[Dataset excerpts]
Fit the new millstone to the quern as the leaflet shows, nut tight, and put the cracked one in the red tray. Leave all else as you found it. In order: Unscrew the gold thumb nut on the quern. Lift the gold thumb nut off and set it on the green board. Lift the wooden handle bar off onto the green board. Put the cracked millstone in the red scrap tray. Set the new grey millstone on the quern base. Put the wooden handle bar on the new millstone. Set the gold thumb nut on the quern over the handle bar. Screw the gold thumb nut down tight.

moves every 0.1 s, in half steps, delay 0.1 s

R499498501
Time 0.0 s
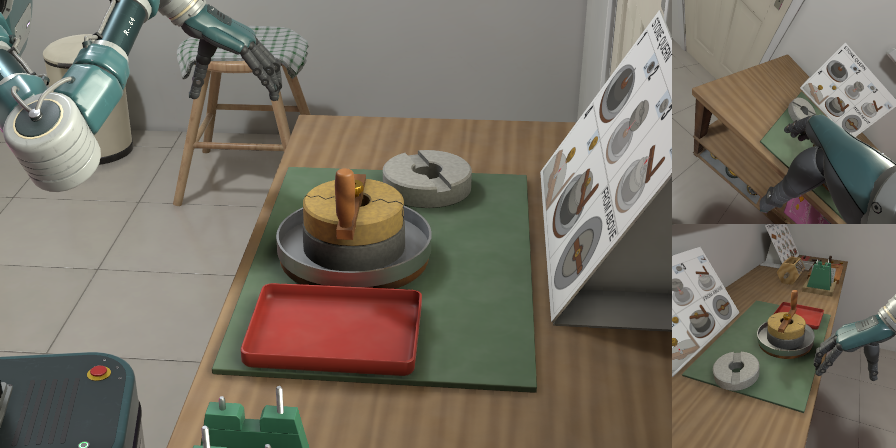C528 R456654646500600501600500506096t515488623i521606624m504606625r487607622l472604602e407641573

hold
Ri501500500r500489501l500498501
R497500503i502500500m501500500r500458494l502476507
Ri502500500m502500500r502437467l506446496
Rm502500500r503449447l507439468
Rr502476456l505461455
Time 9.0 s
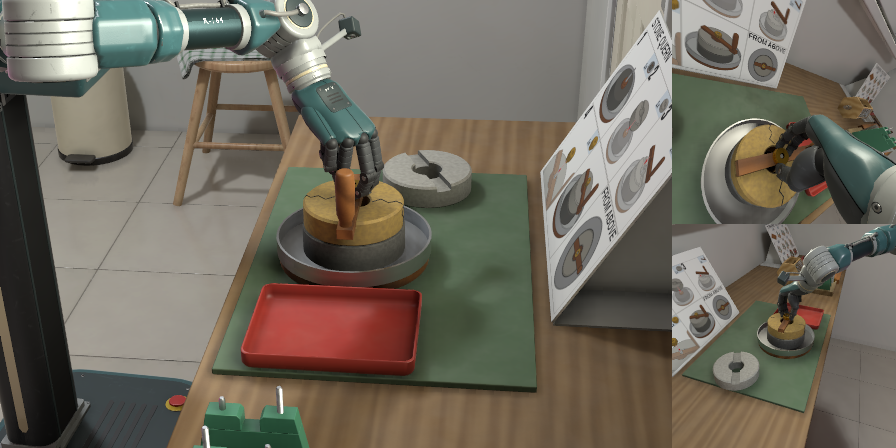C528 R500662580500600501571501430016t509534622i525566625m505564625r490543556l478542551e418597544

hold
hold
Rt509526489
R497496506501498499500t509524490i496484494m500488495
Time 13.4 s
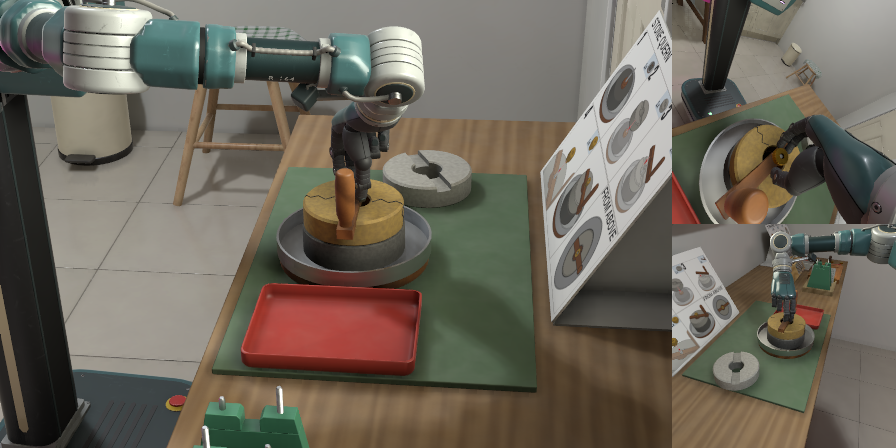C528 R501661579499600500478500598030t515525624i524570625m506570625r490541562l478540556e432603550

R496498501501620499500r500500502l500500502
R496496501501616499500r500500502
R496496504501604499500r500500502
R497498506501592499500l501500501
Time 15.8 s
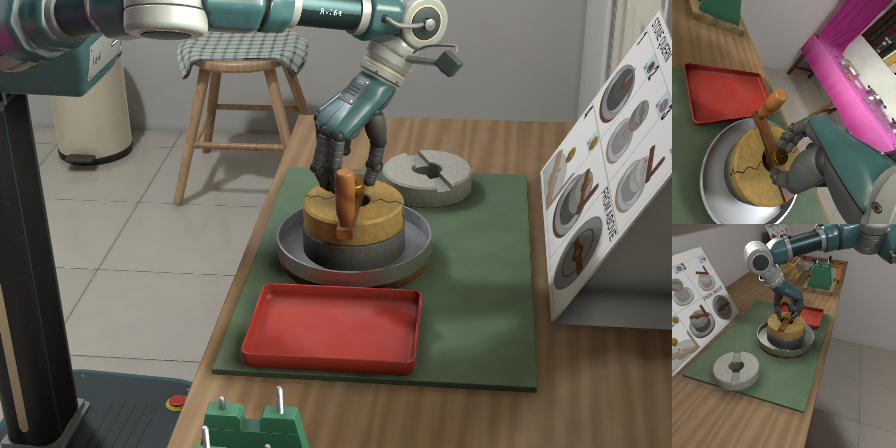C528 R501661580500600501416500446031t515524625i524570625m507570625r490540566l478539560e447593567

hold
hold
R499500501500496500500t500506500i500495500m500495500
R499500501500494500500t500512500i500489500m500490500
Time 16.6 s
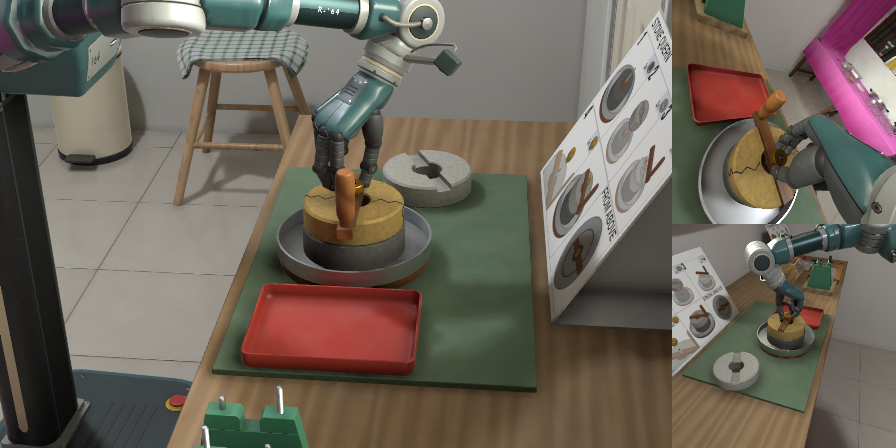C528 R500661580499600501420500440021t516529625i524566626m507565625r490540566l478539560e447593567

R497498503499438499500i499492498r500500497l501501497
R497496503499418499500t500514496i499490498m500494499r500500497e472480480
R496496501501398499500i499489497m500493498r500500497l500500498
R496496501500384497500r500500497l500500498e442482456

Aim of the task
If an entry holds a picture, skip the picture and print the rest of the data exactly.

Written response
Fit the new millstone to the quern as the leaflet shows, nut tight, and put the cracked one in the red tray. Leave all else as you found it. In order: Unscrew the gold thumb nut on the quern. Lift the gold thumb nut off and set it on the green board. Lift the wooden handle bar off onto the green board. Put the cracked millstone in the red scrap tray. Set the new grey millstone on the quern base. Put the wooden handle bar on the new millstone. Set the gold thumb nut on the quern over the handle bar. Screw the gold thumb nut down tight.

moves every 0.1 s, in half steps, delay 0.1 s

R499498501
Time 0.0 s
C528 R456654646500600501600500506096t515488623i521606624m504606625r487607622l472604602e407641573

hold
Ri501500500r500489501l500498501
R497500503i502500500m501500500r500458494l502476507
Ri502500500m502500500r502437467l506446496
Rm502500500r503449447l507439468
Rr502476456l505461455
Time 9.0 s
C528 R500662580500600501571501430016t509534622i525566625m505564625r490543556l478542551e418597544

hold
hold
Rt509526489
R497496506501498499500t509524490i496484494m500488495
Time 13.4 s
C528 R501661579499600500478500598030t515525624i524570625m506570625r490541562l478540556e432603550

R496498501501620499500r500500502l500500502
R496496501501616499500r500500502
R496496504501604499500r500500502
R497498506501592499500l501500501
Time 15.8 s
C528 R501661580500600501416500446031t515524625i524570625m507570625r490540566l478539560e447593567

hold
hold
R499500501500496500500t500506500i500495500m500495500
R499500501500494500500t500512500i500489500m500490500
Time 16.6 s
C528 R500661580499600501420500440021t516529625i524566626m507565625r490540566l478539560e447593567

R497498503499438499500i499492498r500500497l501501497
R497496503499418499500t500514496i499490498m500494499r500500497e472480480
R496496501501398499500i499489497m500493498r500500497l500500498
R496496501500384497500r500500497l500500498e442482456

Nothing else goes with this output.